Fewronia sah ihn an, mit einem Blick, der durch diese seltsamen Umstände
etwas unwirsch und forschend wurde:
"Dein Güte! ..." sagte sie leise, mit einem gewissen Ärger
in der Stimme. "Hast du uns deshalb gebeten, ja keinen Lärm
zu machen? Damit die hier nicht weglaufen?"
Der Junge sah sie erstaunt an, stumm: Er hatte doch selbst nicht gemerkt, -
als er sie zum erstenmal sah -, daß es keine Hasen waren .... (und sollte
er, tief in seinem Unterbewußtsein, irgend etwas geahnt haben, so wußte
er doch nicht, was für Tiere es waren).
Es war ein Wolfspaar mit seinen drei Jungen - und noch ein älterer und
durchaus imposanterer Wolf als die beiden anderen großen .... Alle drei
verharrten in einer merkwürdigen Haltung, die sie kaum veränderten,
aus der sie sich nicht lösten: In der Mitte, beherrschend, stand der älteste,
den Rücken dem erschauernden Blattwerk zugewandt, den schräg erhobenen
Schwanz gelassen zu einer Seite hin bewegend; sein Kopf war etwas nach hinten
zu den spielenden kleinen Wölfen gedreht. (Dies, der Behauptung zum Trotz,
die Wölfe seien unfähig, den Nacken zu drehen; sie drehen ihn wohl;
aber auf eine Weise, die diese Bewegung einmalig - und zutiefst beeindruckend
- erscheinen läßt.) Er hatte auch den Rachen geöffnet: Die Zunge
steckte da hervor wie das Blatt einer Mohnblume
... Neben ihm, etwas hinter ihm, aber ganz nah an seinem Hals, stand der zweite
große Wolf, der den ersten ununterbrochen beschnupperte und von Zeit zu
Zeit an der Schnauze leckte; überhaupt nicht an den Kunsstücken der
Kleinen interessiert, die Ohren nach hinten gestellt, hielt er die Vorderfüße
eng beieinander, seine Beine bildeten ein - wir würden sagen, sehr elegantes
- V. Sein Schwanz hing herab, seine Augen waren wahrscheinlich geschlossen..
Und an der anderen Seite, von den erstarrten Menschen gesehen aus links, ihnen
ebenfalls direkt gegenüber, stand der dritte Wolf
mit der gleichen eleganten Haltung der Vorderbeine, dem gleichen offenen Rachen
wie der erste, dieser aber leckte keinen und auch sich selbst nicht; Er blickte
nur vor sich hin, auf die niedlichen Wolfsjungen (es war wohl die Wölfin),
und vielleicht - vielleicht - würden die, die sich hinter den Blättern
versteckt hielten, nicht lange ihrer Aufmerksamkeit entgehen ...
In kalten Bächen rann ihnen der Schweiß herunter; Sie waren ausgezogen,
um Hasen zu sehen, und standen vor einer königlichen Familie von Wölfen
... Vor Schreck und Verwirrung wagten sie nicht einmal zu blinzeln, ihre Lippen
blieben - bis auf das Flüstern zwischen Arjiris und Fewronia - fest geschlossen.

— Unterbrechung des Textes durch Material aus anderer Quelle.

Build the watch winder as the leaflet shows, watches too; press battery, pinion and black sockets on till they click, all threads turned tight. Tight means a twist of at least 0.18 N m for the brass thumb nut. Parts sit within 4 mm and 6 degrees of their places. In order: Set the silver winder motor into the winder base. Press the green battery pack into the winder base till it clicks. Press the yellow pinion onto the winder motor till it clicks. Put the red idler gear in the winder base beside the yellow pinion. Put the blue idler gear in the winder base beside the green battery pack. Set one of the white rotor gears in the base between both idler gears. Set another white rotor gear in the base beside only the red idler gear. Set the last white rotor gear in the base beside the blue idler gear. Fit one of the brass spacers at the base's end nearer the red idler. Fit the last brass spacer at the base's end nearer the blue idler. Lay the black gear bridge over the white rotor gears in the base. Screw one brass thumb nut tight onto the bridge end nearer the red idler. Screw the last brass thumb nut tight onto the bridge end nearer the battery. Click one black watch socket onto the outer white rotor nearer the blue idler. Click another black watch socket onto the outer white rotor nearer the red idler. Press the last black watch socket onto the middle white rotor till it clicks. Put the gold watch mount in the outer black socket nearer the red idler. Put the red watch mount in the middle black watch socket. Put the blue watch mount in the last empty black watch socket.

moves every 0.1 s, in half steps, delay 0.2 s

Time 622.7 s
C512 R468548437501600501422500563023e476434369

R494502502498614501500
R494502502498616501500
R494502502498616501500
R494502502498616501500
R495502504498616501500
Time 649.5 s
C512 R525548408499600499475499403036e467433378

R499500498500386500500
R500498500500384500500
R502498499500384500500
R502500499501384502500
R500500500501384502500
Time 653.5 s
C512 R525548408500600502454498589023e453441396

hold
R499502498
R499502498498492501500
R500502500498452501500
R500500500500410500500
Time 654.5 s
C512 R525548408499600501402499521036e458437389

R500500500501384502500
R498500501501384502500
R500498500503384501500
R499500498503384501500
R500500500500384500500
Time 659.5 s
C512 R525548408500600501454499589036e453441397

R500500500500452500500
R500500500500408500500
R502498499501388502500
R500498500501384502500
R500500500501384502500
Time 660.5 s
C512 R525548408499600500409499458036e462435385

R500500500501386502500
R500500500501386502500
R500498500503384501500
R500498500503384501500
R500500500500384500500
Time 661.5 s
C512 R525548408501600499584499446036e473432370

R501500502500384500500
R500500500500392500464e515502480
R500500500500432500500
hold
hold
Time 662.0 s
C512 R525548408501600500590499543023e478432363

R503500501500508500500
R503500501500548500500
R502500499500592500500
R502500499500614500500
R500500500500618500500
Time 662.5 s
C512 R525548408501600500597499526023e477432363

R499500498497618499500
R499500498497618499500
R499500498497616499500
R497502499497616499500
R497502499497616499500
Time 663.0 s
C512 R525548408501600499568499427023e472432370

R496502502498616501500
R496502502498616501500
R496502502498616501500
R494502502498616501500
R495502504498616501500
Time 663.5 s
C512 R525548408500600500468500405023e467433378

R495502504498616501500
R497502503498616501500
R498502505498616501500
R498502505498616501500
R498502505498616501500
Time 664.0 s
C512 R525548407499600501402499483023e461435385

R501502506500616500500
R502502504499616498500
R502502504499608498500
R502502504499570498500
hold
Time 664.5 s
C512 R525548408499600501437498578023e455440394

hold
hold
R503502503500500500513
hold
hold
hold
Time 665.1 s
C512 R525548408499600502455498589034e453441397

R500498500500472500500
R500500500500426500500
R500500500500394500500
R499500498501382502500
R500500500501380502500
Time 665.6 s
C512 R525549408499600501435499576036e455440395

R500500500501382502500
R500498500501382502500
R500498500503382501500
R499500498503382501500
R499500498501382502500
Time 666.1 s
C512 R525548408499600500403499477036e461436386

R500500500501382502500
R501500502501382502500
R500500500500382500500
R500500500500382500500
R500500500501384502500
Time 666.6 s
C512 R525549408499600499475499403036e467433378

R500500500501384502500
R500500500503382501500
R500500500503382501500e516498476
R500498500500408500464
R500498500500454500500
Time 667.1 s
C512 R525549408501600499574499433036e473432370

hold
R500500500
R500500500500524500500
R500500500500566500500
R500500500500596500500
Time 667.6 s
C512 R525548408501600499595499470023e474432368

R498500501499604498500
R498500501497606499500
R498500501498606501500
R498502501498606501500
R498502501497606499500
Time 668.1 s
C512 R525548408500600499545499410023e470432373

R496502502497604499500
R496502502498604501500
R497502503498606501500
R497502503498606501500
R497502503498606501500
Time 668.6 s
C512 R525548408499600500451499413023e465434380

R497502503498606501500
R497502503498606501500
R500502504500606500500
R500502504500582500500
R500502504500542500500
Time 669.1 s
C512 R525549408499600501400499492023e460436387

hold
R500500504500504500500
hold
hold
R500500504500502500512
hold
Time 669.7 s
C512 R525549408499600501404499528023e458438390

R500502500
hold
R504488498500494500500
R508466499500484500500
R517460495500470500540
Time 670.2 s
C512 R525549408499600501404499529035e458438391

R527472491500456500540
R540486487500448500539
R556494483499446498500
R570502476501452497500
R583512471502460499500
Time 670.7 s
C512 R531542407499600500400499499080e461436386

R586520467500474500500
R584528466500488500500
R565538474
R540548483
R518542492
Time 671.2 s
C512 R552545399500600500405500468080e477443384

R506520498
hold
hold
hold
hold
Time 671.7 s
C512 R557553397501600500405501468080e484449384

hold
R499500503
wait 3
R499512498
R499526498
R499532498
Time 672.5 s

Da sie nun aber einmal hier waren, da - offensichtlich - die Wölfe den
Hasen zuvorgekommen waren oder sie von ihren Wiesen vertrieben hatten und weil,
das war das Wichtigste, die kleine Ioulia von diesem Unterschied weder enttäuscht
noch von Panik ergriffen zu sein schien) ganz im Gegenteil, sie betrachtete
sie gebannt mit offenen Augen und holte hin und wieder erzitternd tief Atem,
als würde sie gleich fliegen) - weil also das alles so war, blieben sie
wie durch eine gemeinsame stillschweigende Vereinbarung dort und sahen wie gebannt
auf das Spiel der kleinen Wölfe und die stille Majestät der drei anderen.
Und im übrigen, wenn es sich nicht um Wölfe gehandelt hätte,
das heißt um die Furcht, welche ihr Name einflößt, wäre
der Schrecken dieser Menschen zweifellos Seligkeit gleichgekommen und ihr Staunen
über das, was sie sahen, Verzückung ... Denn die Wölfchen waren
nicht weniger niedlich als kleine
Lämmer oder kleine Hunde.. Und was die Großen angeht -
wir dürfen es sagen -, sie gehören zu den stolzesten und schönsten
Tieren und werden doch so verleumdet und verfolgt ...
Wenn man es genau betrachtet, sind sie wild und wünschen
es auch zu bleiben.
"Das hat uns noch
gefehlt, daß wir jetzt auch noch anfangen,
die Wölfe zu lieben", dachte Hesychios, verstohlen auf
seine Kinder blickend, die - mit Leib und Seele hingegeben - das Geschehen auf
der Lichtung beobachteten (die kleinen Wölfe tummelten sich jetzt zwischen
den Beinen der Großen, forderten sie zum Mitspielen auf). Er hielt die
kleine Ioulia zwischen seinen gebeugten Knien fest, und ihre zarten winzigen
Regungen, ihr Zittern, das Zucken ihrer Taille und eine unsagbare Freude auf
ihrem Gesicht ließen ihn glauben, sie würde aus seinen Armen gleiten
und, auf geht`s, ... laufen!
(...)
(aus
"Und beim Licht des Wolfes kehren sie wieder" von Siranna Sateli;
Kiepenheuer
& Witsch Verlag")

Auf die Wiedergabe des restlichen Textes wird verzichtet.